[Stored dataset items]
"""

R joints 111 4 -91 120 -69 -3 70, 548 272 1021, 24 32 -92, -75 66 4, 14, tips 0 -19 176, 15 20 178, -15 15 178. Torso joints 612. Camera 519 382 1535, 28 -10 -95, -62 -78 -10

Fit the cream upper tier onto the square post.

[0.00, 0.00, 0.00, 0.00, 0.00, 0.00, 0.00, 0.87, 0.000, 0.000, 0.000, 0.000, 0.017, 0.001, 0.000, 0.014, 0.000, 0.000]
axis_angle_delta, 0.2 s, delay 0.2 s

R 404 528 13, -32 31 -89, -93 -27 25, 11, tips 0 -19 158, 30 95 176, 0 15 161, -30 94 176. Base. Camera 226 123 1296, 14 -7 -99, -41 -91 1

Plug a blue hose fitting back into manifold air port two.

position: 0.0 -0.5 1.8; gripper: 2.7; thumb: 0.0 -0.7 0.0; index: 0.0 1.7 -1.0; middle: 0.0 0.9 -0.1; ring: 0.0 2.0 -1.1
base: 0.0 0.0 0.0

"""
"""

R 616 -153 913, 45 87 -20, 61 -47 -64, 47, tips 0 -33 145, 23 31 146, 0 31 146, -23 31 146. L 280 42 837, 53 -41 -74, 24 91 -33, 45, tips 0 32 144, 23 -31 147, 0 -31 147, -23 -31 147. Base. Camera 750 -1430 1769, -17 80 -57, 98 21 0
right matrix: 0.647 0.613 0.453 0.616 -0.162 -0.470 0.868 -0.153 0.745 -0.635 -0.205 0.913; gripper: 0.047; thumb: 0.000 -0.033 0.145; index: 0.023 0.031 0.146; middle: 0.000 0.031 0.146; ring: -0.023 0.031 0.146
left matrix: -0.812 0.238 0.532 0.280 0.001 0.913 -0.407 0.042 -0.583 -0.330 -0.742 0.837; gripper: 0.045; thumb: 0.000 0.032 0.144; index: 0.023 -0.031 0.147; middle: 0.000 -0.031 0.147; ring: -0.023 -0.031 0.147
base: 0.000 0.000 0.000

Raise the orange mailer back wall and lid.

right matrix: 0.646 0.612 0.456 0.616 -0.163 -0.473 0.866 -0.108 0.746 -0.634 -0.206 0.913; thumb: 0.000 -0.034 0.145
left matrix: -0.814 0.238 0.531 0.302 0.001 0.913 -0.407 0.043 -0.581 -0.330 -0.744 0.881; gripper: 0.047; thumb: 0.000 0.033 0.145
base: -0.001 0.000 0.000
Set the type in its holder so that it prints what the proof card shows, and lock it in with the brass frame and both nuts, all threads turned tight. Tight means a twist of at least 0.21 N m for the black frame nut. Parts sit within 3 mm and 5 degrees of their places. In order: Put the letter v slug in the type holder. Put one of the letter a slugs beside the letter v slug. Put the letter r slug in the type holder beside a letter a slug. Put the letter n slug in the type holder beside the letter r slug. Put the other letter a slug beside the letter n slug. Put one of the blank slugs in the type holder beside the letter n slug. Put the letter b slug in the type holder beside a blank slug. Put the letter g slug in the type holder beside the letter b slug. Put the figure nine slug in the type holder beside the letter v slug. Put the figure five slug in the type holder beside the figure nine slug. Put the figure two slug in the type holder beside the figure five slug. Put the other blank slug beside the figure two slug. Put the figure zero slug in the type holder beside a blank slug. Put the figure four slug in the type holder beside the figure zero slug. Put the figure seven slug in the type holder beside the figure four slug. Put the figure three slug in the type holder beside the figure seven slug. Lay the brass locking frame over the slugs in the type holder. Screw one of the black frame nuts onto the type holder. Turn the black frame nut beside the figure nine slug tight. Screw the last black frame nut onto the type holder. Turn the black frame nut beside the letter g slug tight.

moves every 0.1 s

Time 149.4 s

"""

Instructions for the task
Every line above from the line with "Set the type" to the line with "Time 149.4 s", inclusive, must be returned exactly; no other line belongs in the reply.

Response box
Set the type in its holder so that it prints what the proof card shows, and lock it in with the brass frame and both nuts, all threads turned tight. Tight means a twist of at least 0.21 N m for the black frame nut. Parts sit within 3 mm and 5 degrees of their places. In order: Put the letter v slug in the type holder. Put one of the letter a slugs beside the letter v slug. Put the letter r slug in the type holder beside a letter a slug. Put the letter n slug in the type holder beside the letter r slug. Put the other letter a slug beside the letter n slug. Put one of the blank slugs in the type holder beside the letter n slug. Put the letter b slug in the type holder beside a blank slug. Put the letter g slug in the type holder beside the letter b slug. Put the figure nine slug in the type holder beside the letter v slug. Put the figure five slug in the type holder beside the figure nine slug. Put the figure two slug in the type holder beside the figure five slug. Put the other blank slug beside the figure two slug. Put the figure zero slug in the type holder beside a blank slug. Put the figure four slug in the type holder beside the figure zero slug. Put the figure seven slug in the type holder beside the figure four slug. Put the figure three slug in the type holder beside the figure seven slug. Lay the brass locking frame over the slugs in the type holder. Screw one of the black frame nuts onto the type holder. Turn the black frame nut beside the figure nine slug tight. Screw the last black frame nut onto the type holder. Turn the black frame nut beside the letter g slug tight.

moves every 0.1 s

Time 149.4 s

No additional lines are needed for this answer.